Are You Desperate to See?

Jesus didn't die so we could have a religion.

Tuesday, January 18, 2005

The Desperate Virgin

I have recently been asked to commit in a much deeper way to my service at the church. My initial reaction was stomach flip-flops and iron butterflies. The woman even pointed out I had paled several shades. I drove home in a stupor and made supper, pondering the proposal. I began to have a conversation with God in which I was doing all the talking. I was really stunned that my husband and I were asked to do more in leadership. We don't even like church on the whole, and had decided we were done with church before God brought us back to this one about three years ago.

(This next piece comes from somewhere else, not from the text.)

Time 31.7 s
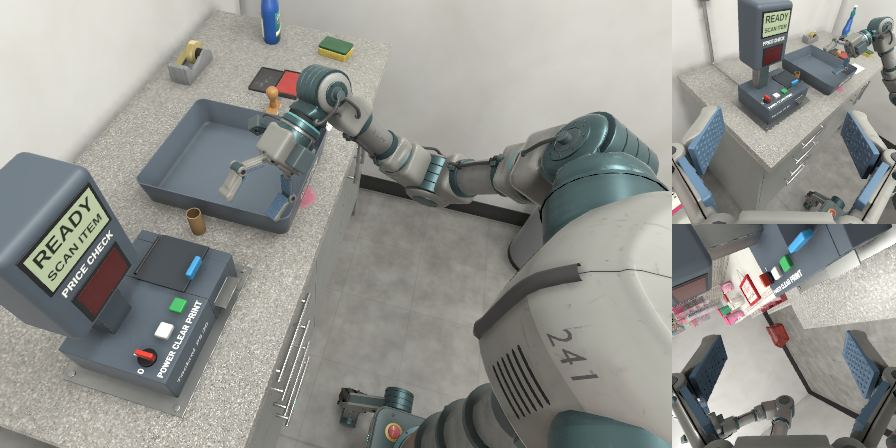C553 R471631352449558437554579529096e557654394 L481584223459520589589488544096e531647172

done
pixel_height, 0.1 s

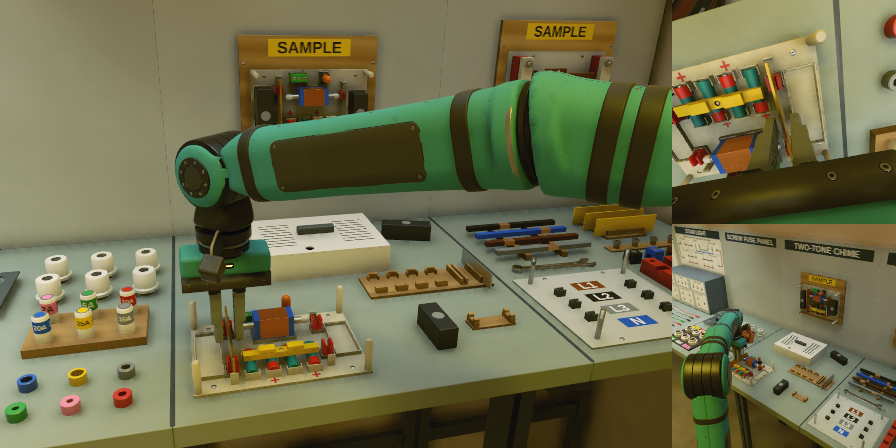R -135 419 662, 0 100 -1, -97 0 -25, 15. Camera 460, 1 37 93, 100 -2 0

After my first reaction, I began to really pray. My husband and I prayed together, separately and fasted. The more I was in the presence of God concerning our "promotion", the more excited I became. In the flesh, I am not ready and I am scared out of my mind. In the Spirit, I am excited for the possibilities of what God has in store.

When my father asked me how I felt about it, I told him I am the Lord's hand-maiden. I think the attitude of Mary kind of summed it up. I am terrified but if this is God, then I am all about it! But last night as I was going to bed, I thought to myself, "Who am I?"

Who am I that I would even compare myself or situation to that of Mary's? I am not Catholic, but you must give the woman credit. She counted the cost for the immediate situation of becoming pregnant in exactly the worst time for an unwed woman to become pregnant. She was in a culture that looked down severely upon unwed mothers. She said, "I am the Lord's handmaiden" and she could have been stoned to death. I do not mean she could have smoked pot until she died, I mean that the men in town would have thrown rocks at her until her beaten body no longer could sustain life. (I am sure you know that!) I am sure Mary was in seclusion for the better part of her pregnancy. The only record we have of anyone being happy to see her pregnant was Elizabeth, her aunt. And her aunt was excited because Jesus' cousin, John the Baptist (the guy that would later baptize Jesus) was also in the womb and he jumped and jumped and Elizabeth knew that someone special had caused this excitement in her.

Then there is riding on a donkey 8 months and 3 weeks pregnant. The census called only for the household male to go. I understand that being pregnant makes one uncomfortable, even on a Lazy Boy or Postripedic bed, I am sure the donkey ride was painful to say the least. So why go through that pain? Was it more bearable than the pain of scorn of having a child in her small hometown without her husband present who isn't the father?

Mary probably counted these costs. I wonder if she could have foresaw the cost of having to leave her country to go to Egypt until the authorities in Jerusalem had died. For her child, she was in exile from the moment she became pregnant. I am sure there were blessings everyday for being the mother of Jesus. But then there is also the pain.

I have known mother's who have lost children at an age earlier than they would have liked. It rips them apart and they are no longer the woman they were when their child was living. And Mary's child was killed in the most violent, bloody, humiliating way possible. He didn't die for any reason that was his fault, he never in his life had done a single thing wrong. And yet her son from birth was killed magnificently and thoroughly before her eyes. The pain and cost of Mary's life was not something anyone would dare live up to. I can't imagine it was enjoyable for her. I am sure it was as painful for her as anyone who would have to live under such circumstances from her son's birth to his death and then live beyond that. (Although her son did rise from the dead, a definite blessing!)

And the point of all of this is to say that anyone who submits to God's will wholly and completely will never know the cost until they have lived through it. And yet, looking forward to the other side, even the resemblance of Mary's face on a piece of toast will fetch over $10,000. A whole denomination worships her and reveres her almost as much as Christ. And in Paradise, she will have a relationship with Jesus unlike any other. There are numerous prophets, teachers, priests, pastors, apostles, disciples and servants to God. And yet there was only one mother of God, for Jesus was God. She will hold a special position in heaven I think. What beautiful glory but what a painful life in the flesh.